Less is certainly more these days. That's an idea that applies to facets of facility management ranging from staffing to energy to real estate.
More and more these days, that last one is garnering the lion's share of attention. Reducing space can be a tremendous cost-saving strategy. Just think about how much of your organization's operating budget is spent on real estate, compared to say, energy.
But reducing real estate is also inherently a green strategy. While we've got clichés on the mind, here’s another one: The greenest building is the one that's not built. Just like reducing energy use on a wide scale can prevent the need for building more carbon-spewing power plants, so too can being efficient with space reduce the need to build new to accommodate expansion.
Need an example? How about Rob Pearlman, senior facilities and administration officer at the International Finance Corp. — whose story we told in the
May, 2011 issue of BOM. Increasing space density (read as: increasing space efficiency) has been Pearlman's strategy for most of the new millennium - as the organization has grown from 1,655 seats to more than 2,500 at its Washington, D.C., headquarters, Pearlman has reduced the average space-per-worker from 250 square feet to 180 square feet.

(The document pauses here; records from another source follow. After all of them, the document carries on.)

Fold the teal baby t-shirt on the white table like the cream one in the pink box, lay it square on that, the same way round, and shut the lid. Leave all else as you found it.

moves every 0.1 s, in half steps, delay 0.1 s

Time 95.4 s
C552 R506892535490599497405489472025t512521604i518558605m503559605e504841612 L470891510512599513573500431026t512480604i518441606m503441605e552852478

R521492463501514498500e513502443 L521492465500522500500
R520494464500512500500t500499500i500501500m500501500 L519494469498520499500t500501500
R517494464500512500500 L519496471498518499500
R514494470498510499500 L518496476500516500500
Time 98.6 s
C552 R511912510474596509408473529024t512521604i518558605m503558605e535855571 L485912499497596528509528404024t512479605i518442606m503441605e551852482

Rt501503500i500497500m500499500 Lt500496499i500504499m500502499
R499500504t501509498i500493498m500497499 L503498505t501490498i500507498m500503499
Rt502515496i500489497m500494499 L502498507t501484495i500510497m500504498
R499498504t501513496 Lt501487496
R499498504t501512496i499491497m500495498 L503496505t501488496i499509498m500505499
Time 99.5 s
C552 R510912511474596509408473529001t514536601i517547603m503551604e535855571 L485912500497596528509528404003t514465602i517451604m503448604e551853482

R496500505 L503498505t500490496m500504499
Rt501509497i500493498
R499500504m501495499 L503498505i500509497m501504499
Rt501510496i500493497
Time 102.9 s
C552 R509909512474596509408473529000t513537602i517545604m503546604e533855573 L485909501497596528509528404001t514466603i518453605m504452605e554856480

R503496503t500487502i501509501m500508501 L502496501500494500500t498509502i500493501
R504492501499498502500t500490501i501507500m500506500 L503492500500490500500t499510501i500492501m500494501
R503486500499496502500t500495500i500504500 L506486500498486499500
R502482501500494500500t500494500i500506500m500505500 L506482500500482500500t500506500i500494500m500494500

This space efficiency has saved the organization more than $65 million in eight years, by avoiding costs to lease more space or to build another building, according to an analysis Pearlman did and presented to corporate leadership.
Have you ever gotten to go to upper managers with a cost-savings figure north of $65 million? Wouldn't that be a day, month or year-maker? Even if your figure doesn't approach Pearlman's, there is no better time than now to analyze how your organization uses space, and then to think strategically about where reductions can be made.